Hi, thanks for your inspiring work "Realistic Evaluation of Deep Semi-Supervised Learning Algorithms". In the paper Appendix B you mentioned data augmentation is performed. When I look at the code in the repo, I couldn't find where they are performed. I'm sorry if I overlook anything, but I would really appreciate if you can point it out.

Tabular results for Fig.4

Hi, thanks for the great job. Do you have tabular results for Fig.4, that is the exact mean error and variance for different algorithms under different number of labels. Thanks.

Randomness in build_tfrecords.py + label maps

Hi @avital , first of all thanks for releasing the code, I find it very elegant, and tmuxp sessions for every experiment are really cool!

There is information in the README that in order to have exactly the same labeled/unlabeled divisions as in the paper, one has to use label maps from the repo. But the issue is, in order to run the experiments one has to first build tfrecords, which uses random shuffle. This means we HAVE TO create new label maps for these newly created tfrecords.
Am I missing something, or there is really an issue here? How can we generate exactly the same tfrecords as in your experiments?

VAT GPU vRAM usage

I am trying to run the experiment associated with runs/figure-2-cifar10-4000-vat-ol0.yml, but the GPU (2080ti) appears to run out of memory (11g). This doesn't appear to be an issue of batch size as the CIFAR-10 images are fairly small, and I don't think the model would take up that much space either. I've tried with Tensorflow version 1.14 and 1.15 with no luck. Any suggestions?

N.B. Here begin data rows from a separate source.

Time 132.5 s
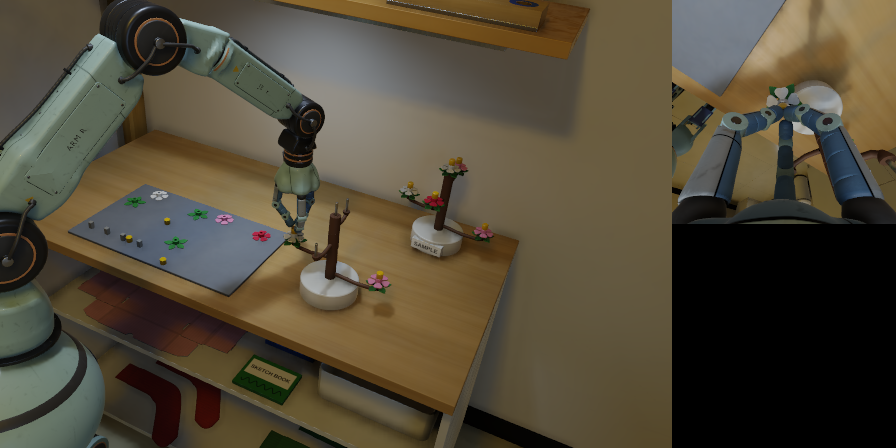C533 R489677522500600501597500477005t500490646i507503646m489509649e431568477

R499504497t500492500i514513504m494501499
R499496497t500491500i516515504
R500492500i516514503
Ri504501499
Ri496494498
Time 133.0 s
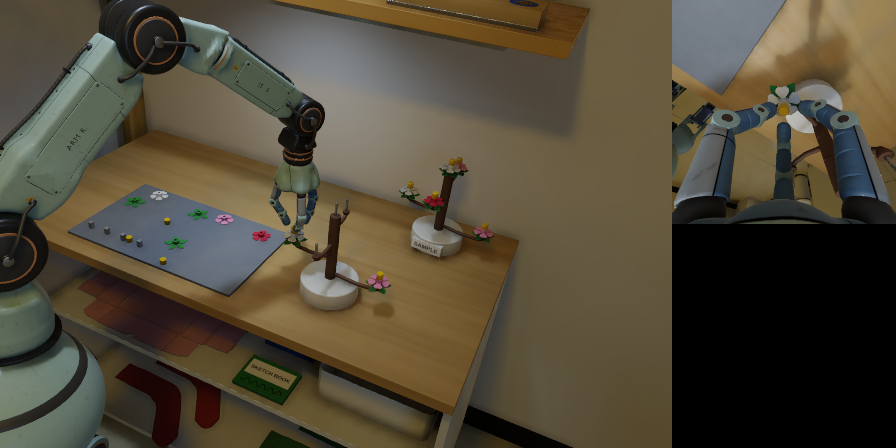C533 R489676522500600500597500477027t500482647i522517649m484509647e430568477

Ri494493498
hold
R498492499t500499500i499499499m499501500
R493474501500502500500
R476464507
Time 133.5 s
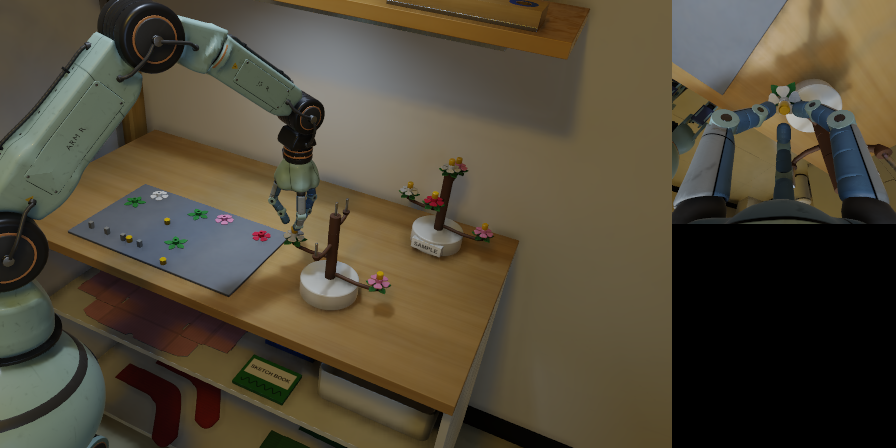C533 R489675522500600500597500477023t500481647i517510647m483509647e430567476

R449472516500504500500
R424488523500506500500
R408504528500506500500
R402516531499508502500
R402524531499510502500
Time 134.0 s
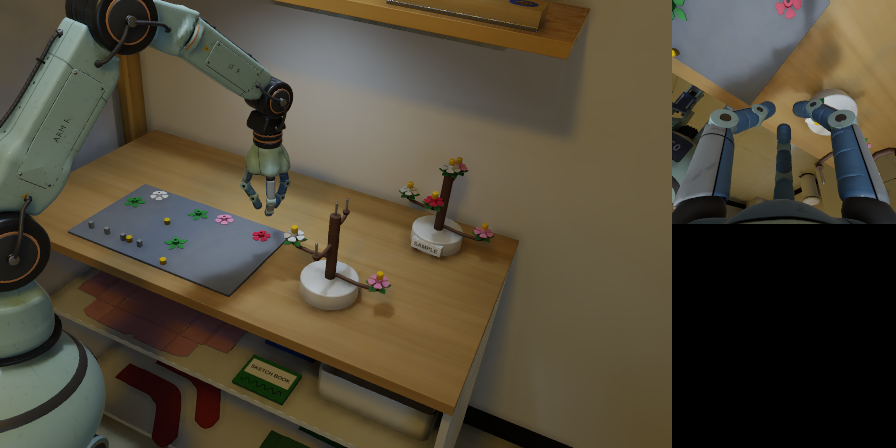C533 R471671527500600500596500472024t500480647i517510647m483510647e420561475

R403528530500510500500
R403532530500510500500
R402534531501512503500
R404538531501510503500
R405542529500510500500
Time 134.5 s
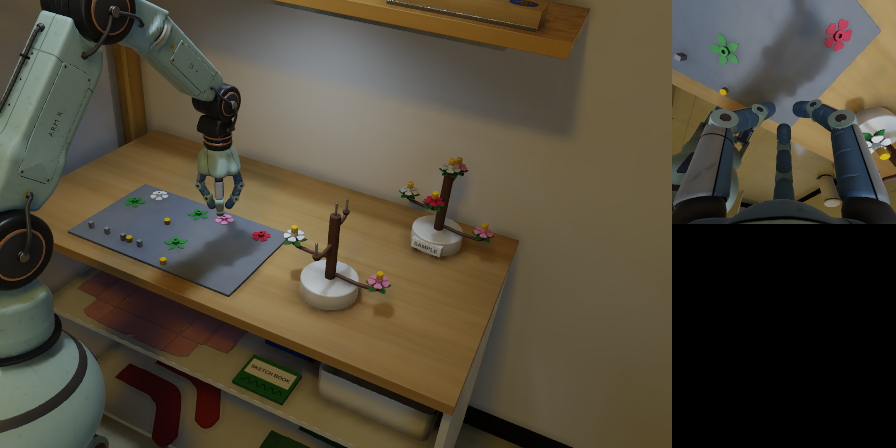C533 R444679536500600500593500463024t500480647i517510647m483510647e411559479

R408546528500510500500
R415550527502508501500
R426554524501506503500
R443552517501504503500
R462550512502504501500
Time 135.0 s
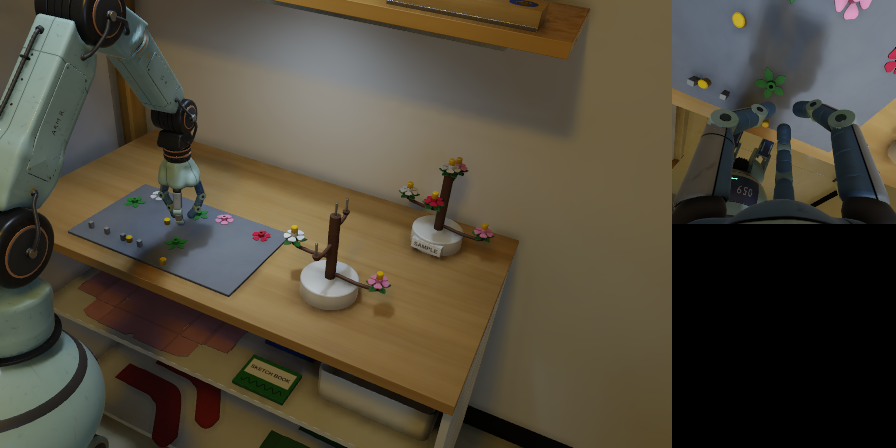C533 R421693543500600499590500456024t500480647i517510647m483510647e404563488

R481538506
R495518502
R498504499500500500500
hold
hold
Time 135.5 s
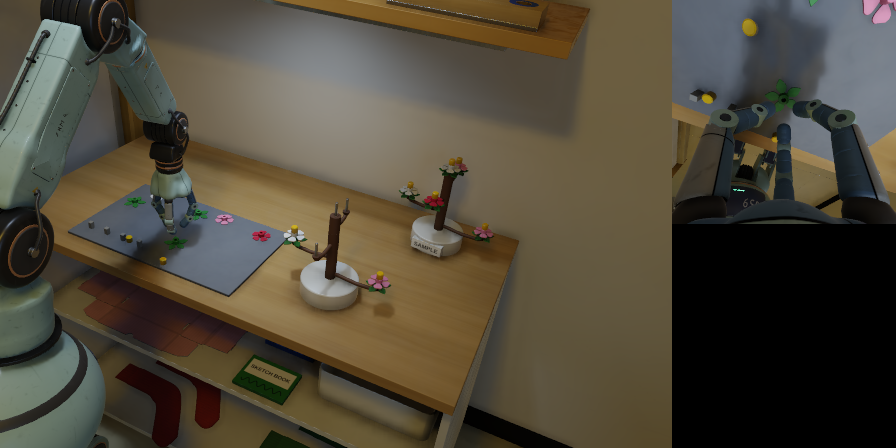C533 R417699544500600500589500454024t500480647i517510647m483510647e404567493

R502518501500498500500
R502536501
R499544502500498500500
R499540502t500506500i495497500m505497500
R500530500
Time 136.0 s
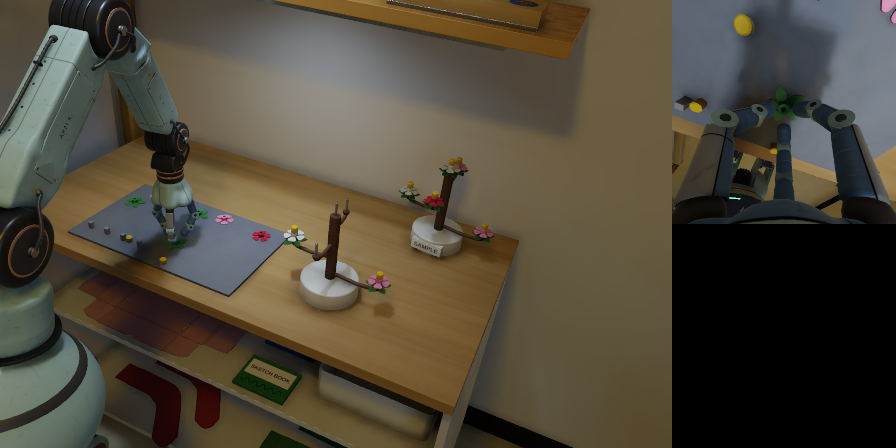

Why there is no dropout in the model???

Hi, thanks for your work,
but I'm concerned about why there is no dropout in your model? Dropout improves the performance of consistent loss largely as a data augmentation policy. Is this why the performance of the Pi model is so different from that of the VAT?
Thank you

consistency_model=mean_teacher, when you do fully supervised learning

Hi,

I saw that you're using consistency model=mean_teacher even in cases where you are doing fully supervised learning. In fact, if we look at the yml files:

table-1-cifar10-4000-fullysup.yml and table-1-cifar10-4000-mean-teacher.yml

we see that the only difference between them is on:

--hparam_string="max_cons_multiplier=0" for fully_supervised and
--hparam_string="" for the mean teacher.

Am I right on this assumption, and can you please explain me how does the model needs where to do fully_supervised vs mean_teacher?

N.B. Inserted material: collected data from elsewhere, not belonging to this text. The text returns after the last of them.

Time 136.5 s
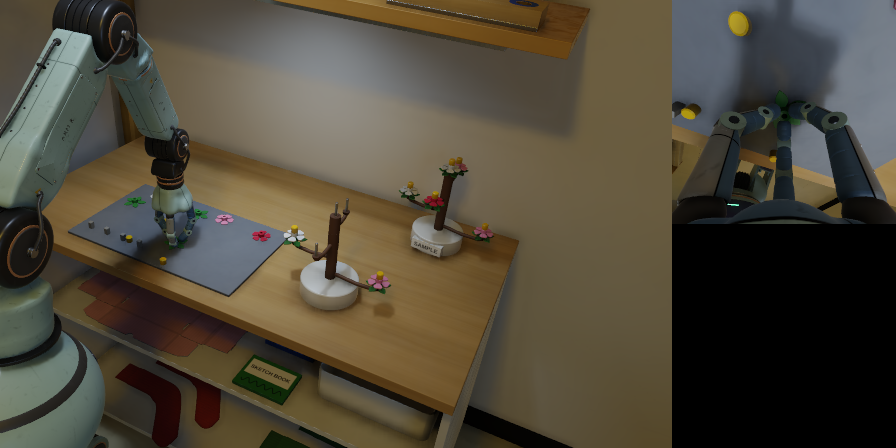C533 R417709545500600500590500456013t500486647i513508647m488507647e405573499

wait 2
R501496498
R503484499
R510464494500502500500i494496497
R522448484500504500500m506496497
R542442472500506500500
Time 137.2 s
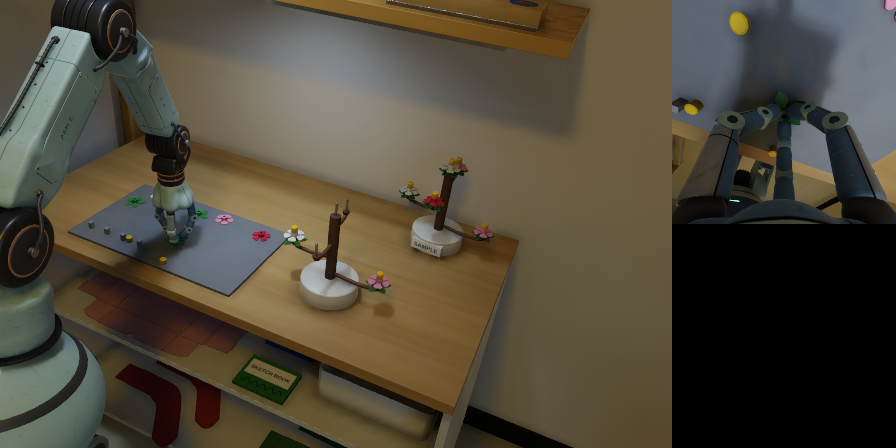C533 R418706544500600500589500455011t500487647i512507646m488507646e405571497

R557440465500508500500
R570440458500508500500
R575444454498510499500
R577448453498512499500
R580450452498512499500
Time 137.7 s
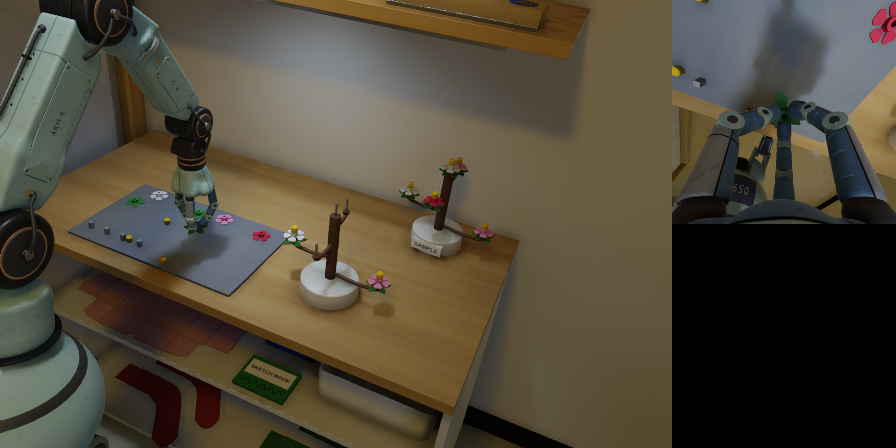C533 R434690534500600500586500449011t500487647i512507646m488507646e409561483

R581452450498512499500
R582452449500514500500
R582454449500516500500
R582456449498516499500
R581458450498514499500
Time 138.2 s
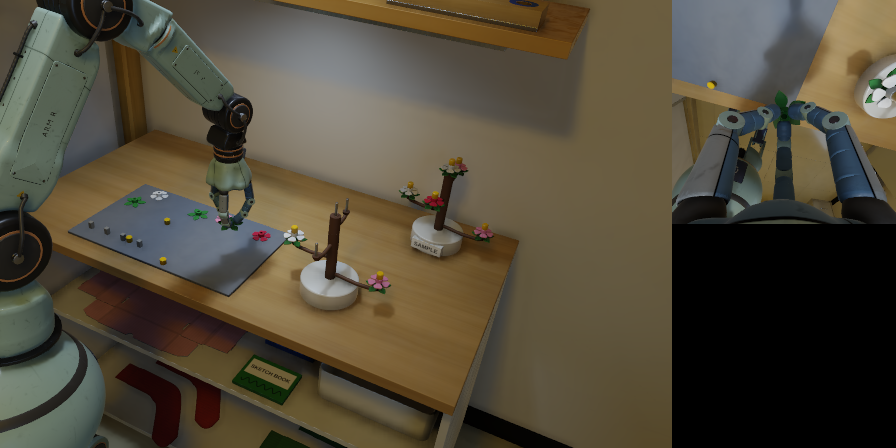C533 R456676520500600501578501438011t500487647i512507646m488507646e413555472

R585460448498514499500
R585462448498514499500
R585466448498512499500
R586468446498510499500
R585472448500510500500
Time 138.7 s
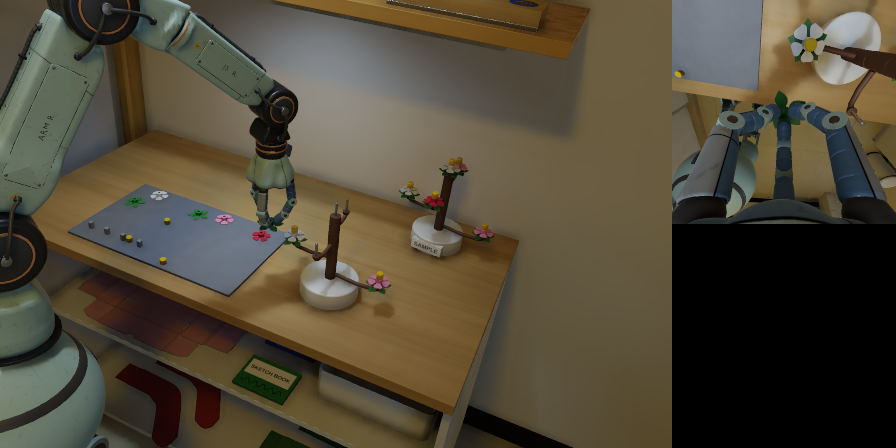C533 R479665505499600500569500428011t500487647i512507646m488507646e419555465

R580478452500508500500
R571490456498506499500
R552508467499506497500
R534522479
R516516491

Learning rate for fully supervised baseline is wrong

The flags for the fully-supervised baselines choose mean_teacher for the consistency model, intended as a no-op because the consistency weight is set to zero. But the hparams for Mean Teacher dictate a different learning rate than the best one we found for fully-supervised (and also the one we state we used in the paper).

Code Release

Subscribe to this issue to get notified when the code is released and pushed to this repository.

Remove cifar_unnormalized

We don't use this dataset, so it is untested and we should remove it.

README says to build_tfrecords.py for imagenet_32 before downloading imagenet_32

The section "Prepare datasets" includes the code snippet

python3 build_tfrecords.py --dataset_name=imagenet_32

which appears before the section describing how to download imagenet_32.

L1/L2 regularization not found in the code

Hi guys,
In the paper it is stated that you use L1 and L2 regularizations, however I haven't found them in the code. Am I missing something?
Thanks in advance

Results in the paper for low-regime data

Hi guys,

I've been trying to replicate your results. When I am training the net with 500 labeled data points, I saw some weird behavior.

As you can see from the tensorboard, the accuracy of the net increases fast, achieves a peak at around 70k iterations, and then it falls to 0.1 which is random. The results here are given for pi-model, but I saw the same behavior also with mean teacher.

My questions are:

Is this the expected behavior (did you also see this phenomenon)?
If yes, then how do you get the numbers for the paper? I assume that you look for the highest peak in the validation set, and then with that checkpoint you do a testing in the testing set. Am I right in this assumption? (I also saw that one of the saved nets is the one which gives the best result so thus my assumption).
Why do you do so many tests in the testing set, instead of just one test with the net which gives the best results in the validation set?

Cheers!

VAT implementation is wrong

Thank you for your code.

Following the original VAT paper, consistency_func in hparams.py should be reverse_kl for VAT, although it is set to forward_kl in your code.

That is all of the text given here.